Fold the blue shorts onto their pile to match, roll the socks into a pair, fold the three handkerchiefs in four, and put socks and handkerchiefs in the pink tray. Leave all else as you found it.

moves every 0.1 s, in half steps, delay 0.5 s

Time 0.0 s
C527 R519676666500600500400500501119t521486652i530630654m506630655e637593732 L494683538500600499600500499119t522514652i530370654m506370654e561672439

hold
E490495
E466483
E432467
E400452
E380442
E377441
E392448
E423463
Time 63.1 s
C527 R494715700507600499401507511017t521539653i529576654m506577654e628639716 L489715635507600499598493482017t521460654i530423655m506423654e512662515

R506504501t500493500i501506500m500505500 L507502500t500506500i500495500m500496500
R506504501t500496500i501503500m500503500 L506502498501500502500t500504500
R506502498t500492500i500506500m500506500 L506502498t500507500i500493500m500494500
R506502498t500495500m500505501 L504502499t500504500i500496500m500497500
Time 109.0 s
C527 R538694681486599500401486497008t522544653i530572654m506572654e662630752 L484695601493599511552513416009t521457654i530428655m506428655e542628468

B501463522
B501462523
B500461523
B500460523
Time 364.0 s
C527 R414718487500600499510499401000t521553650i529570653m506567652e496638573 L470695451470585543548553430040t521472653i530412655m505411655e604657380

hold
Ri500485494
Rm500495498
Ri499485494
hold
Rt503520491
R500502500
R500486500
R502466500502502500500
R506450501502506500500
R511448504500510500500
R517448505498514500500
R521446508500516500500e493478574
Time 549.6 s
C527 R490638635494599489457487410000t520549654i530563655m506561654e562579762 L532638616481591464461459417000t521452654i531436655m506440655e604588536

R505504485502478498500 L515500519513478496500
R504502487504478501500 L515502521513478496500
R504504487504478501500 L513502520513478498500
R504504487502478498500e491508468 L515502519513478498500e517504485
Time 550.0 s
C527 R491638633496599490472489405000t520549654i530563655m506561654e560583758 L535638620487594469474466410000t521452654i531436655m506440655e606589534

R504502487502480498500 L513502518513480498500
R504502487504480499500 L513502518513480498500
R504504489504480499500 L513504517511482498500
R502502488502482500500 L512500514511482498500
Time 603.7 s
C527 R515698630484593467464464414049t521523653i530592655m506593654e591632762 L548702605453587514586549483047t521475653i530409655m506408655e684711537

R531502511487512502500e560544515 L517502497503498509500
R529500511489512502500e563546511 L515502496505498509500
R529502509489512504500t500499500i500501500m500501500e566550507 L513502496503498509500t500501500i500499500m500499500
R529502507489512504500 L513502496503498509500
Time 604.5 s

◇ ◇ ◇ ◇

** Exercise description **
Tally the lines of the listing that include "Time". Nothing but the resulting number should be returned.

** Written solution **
8